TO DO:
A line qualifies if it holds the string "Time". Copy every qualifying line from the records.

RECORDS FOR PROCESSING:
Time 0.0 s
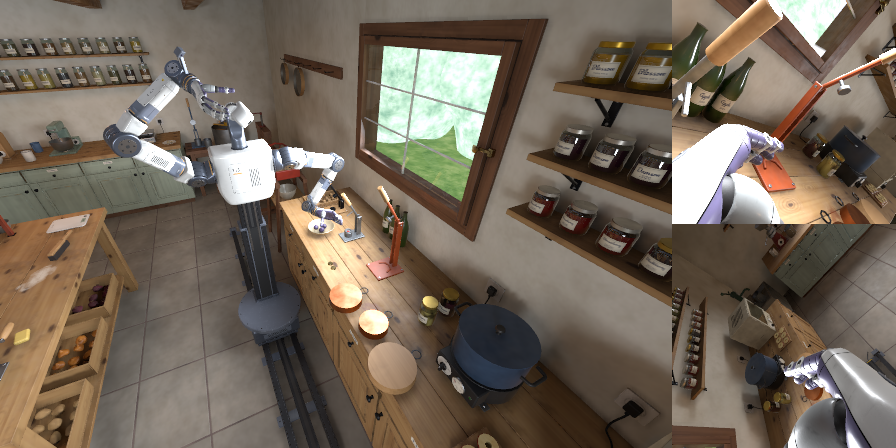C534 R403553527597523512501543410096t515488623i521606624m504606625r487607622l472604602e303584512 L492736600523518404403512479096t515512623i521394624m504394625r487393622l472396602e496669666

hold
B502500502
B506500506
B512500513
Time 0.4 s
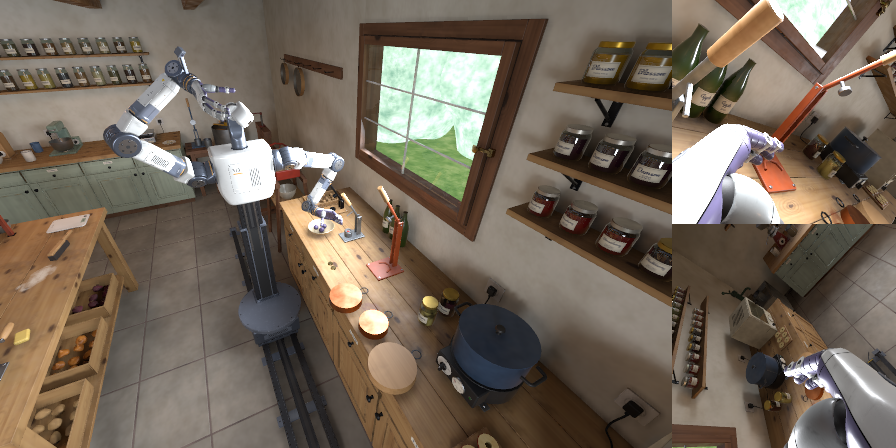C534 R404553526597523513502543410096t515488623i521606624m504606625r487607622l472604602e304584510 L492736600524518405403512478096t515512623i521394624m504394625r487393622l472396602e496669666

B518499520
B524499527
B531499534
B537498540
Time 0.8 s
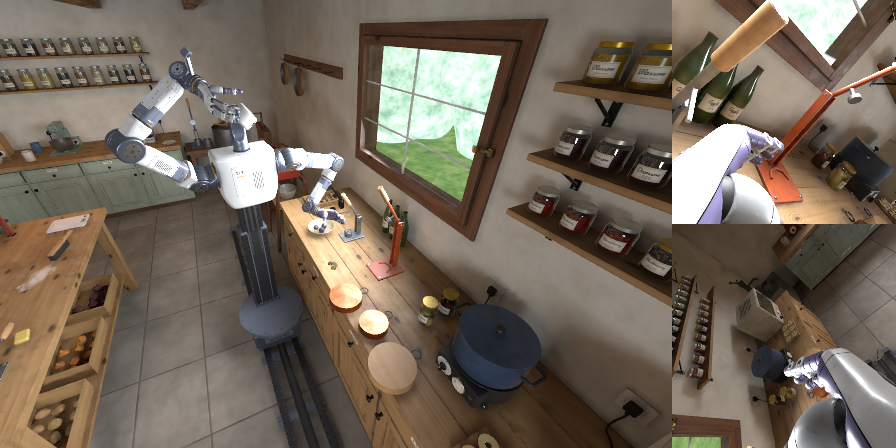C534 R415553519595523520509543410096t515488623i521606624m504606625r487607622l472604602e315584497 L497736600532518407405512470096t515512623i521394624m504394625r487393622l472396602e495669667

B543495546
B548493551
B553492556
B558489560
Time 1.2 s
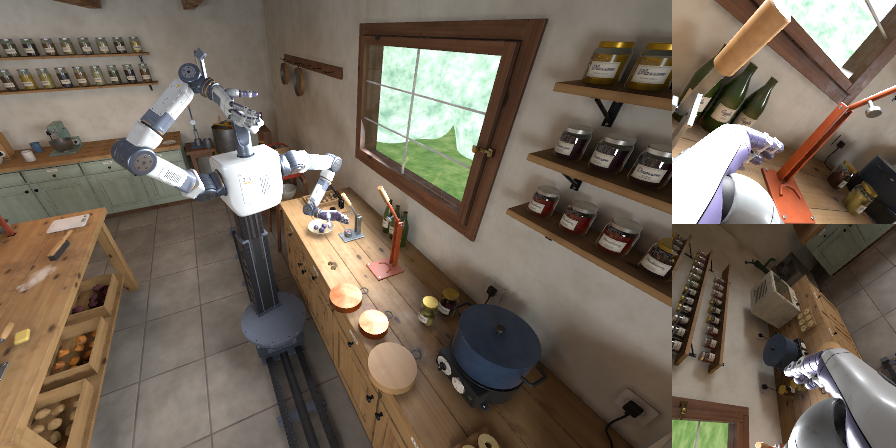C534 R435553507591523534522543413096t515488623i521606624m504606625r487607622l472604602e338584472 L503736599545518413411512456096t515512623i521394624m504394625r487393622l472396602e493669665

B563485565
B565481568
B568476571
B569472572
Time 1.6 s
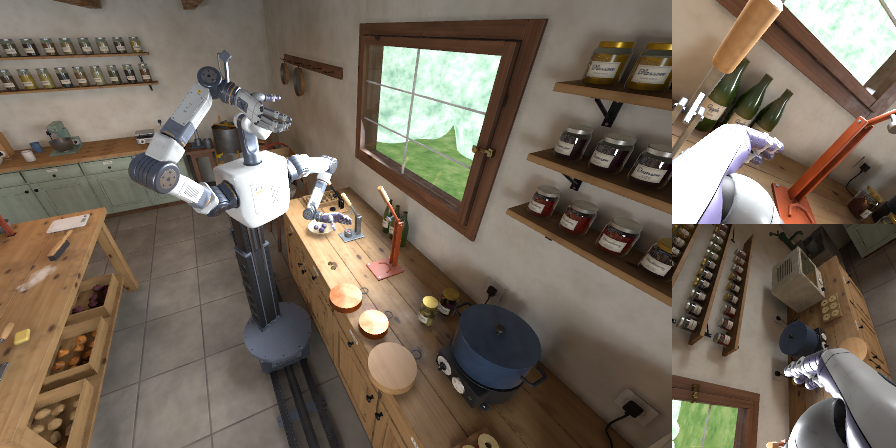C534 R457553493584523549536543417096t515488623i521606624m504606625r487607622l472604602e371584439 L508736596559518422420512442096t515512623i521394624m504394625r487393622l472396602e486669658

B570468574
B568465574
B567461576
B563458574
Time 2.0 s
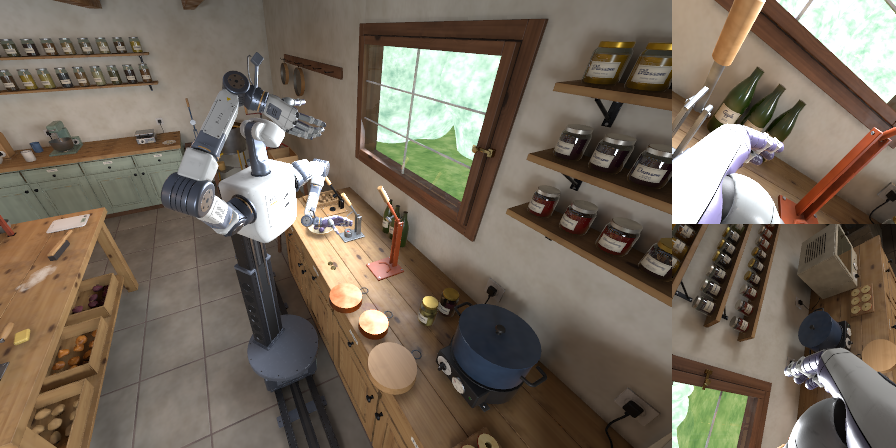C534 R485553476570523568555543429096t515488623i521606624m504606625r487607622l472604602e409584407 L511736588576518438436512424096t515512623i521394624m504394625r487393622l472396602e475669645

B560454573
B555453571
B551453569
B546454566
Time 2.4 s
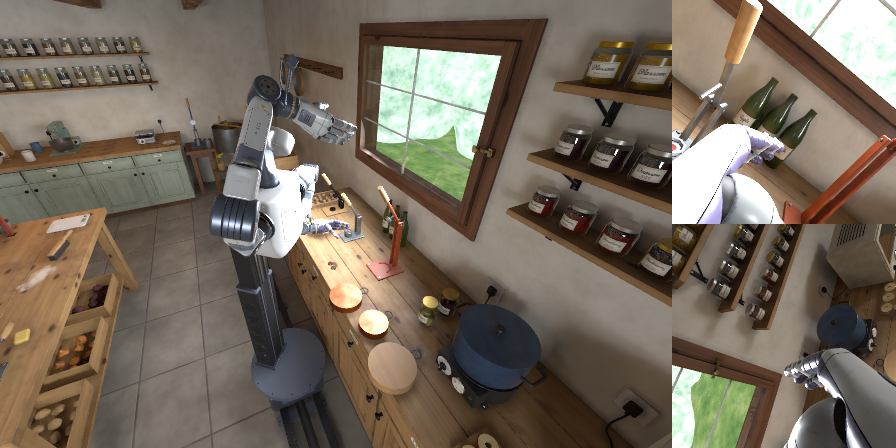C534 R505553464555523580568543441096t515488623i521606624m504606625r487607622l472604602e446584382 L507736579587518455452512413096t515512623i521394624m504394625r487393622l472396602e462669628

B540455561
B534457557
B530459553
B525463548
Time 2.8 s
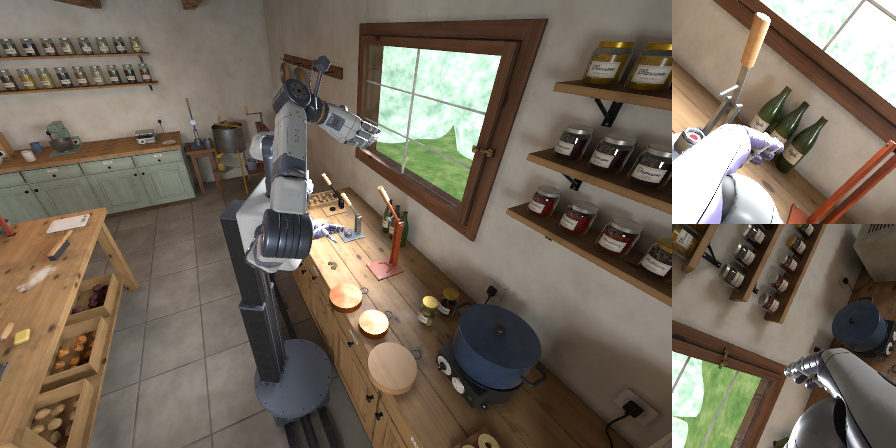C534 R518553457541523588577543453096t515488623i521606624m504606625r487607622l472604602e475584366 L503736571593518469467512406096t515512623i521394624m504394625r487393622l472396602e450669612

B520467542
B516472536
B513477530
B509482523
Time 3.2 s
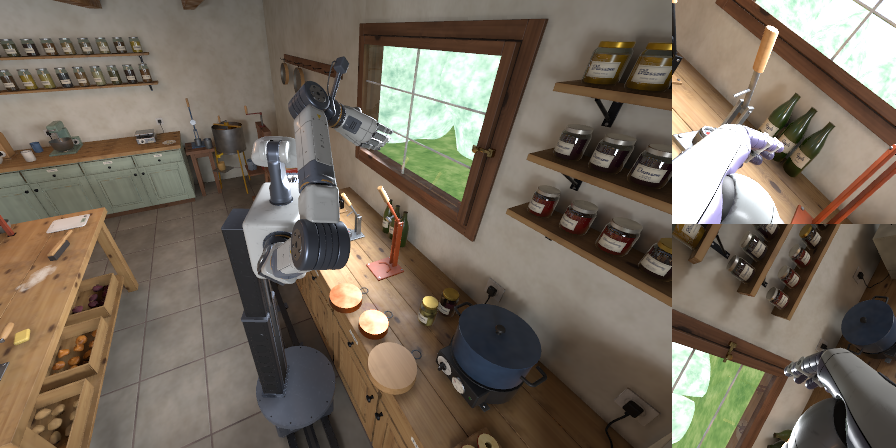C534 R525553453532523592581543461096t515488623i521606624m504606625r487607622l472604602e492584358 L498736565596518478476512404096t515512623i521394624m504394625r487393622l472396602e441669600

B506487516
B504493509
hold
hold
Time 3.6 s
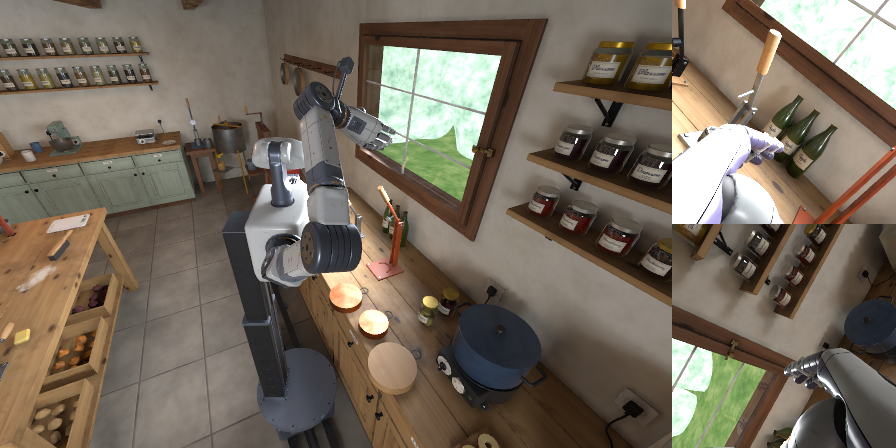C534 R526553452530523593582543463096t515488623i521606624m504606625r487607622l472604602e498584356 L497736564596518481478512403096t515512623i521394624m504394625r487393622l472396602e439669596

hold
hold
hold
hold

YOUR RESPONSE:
Time 0.0 s
Time 0.4 s
Time 0.8 s
Time 1.2 s
Time 1.6 s
Time 2.0 s
Time 2.4 s
Time 2.8 s
Time 3.2 s
Time 3.6 s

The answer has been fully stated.